Poll results: Portuguese market a disappointment
Overwhelming majority of respondents indicate a change in tax may be needed if market is to succeed


Portugal’s regulated market has so far been a failure, the vast majority of respondents to this week’s EGR Intel poll have said.
More than four fifths (81%) of readers gave the bleak verdict exactly one year on from Betclic Everest receiving the first operating licence in the country.
Yet very few other operators have joined Betclic in the market – only Bet.pt is up against Betclic in sportsbook while PokerStars and Estoril Sol hold gaming licences.
One of the major barriers to entry is thought to be the country’s sports betting tax.
While gaming is taxed on a GGR basis, controversially Portugal opted for a turnover-based sports betting levy, a decision criticised by many, including the RGA.
Depending on volume, the levy spread is between 8% and 16% of turnover. Betclic recently told EGR Intel its rate was averaging out at around 14%, making it more punitive than the 12% on offer in Poland.
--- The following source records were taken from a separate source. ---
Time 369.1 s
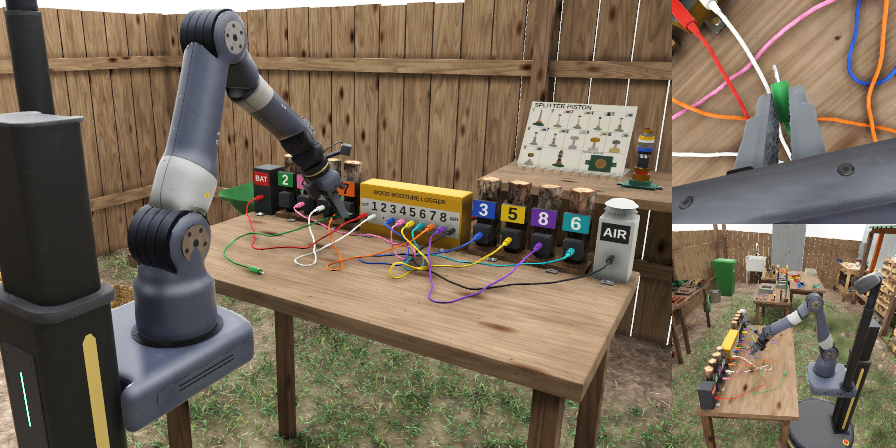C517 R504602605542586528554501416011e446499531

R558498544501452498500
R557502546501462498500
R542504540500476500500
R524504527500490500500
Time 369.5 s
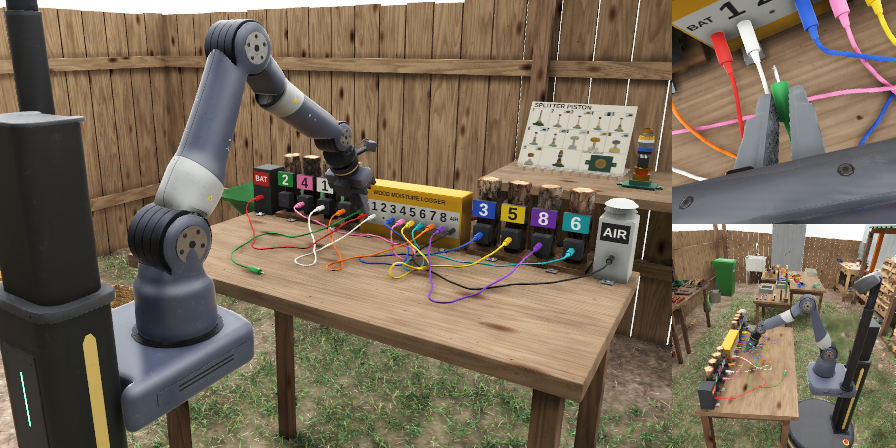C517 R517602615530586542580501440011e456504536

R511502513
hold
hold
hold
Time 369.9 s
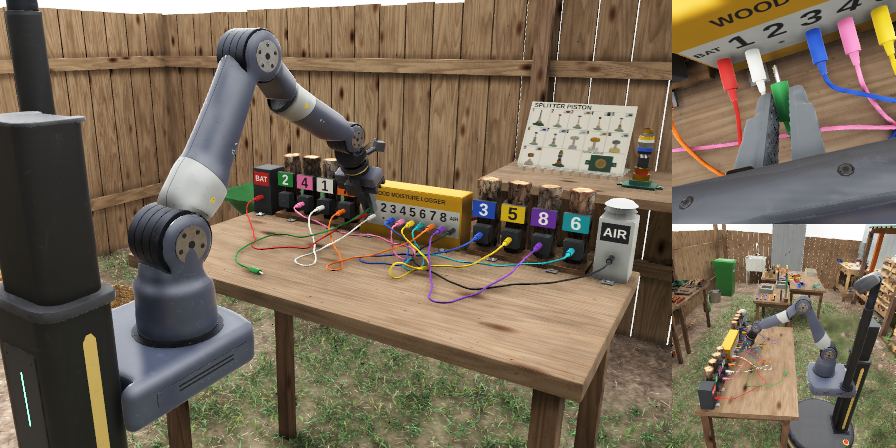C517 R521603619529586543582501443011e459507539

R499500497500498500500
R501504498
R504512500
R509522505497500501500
However, 19% of respondents believe the market, which has a population of around 10 million, has been a success.
In the first 10 months, Portugal’s regulated market generated revenue of €82.8m, while SBTech told EGR Intel the market had been performing “well above expectations”.
The market will also be bolstered by the arrival of the state-run Santa Casa in the coming months, although whether any more foreign operators decide to enter the fray remains to be seen.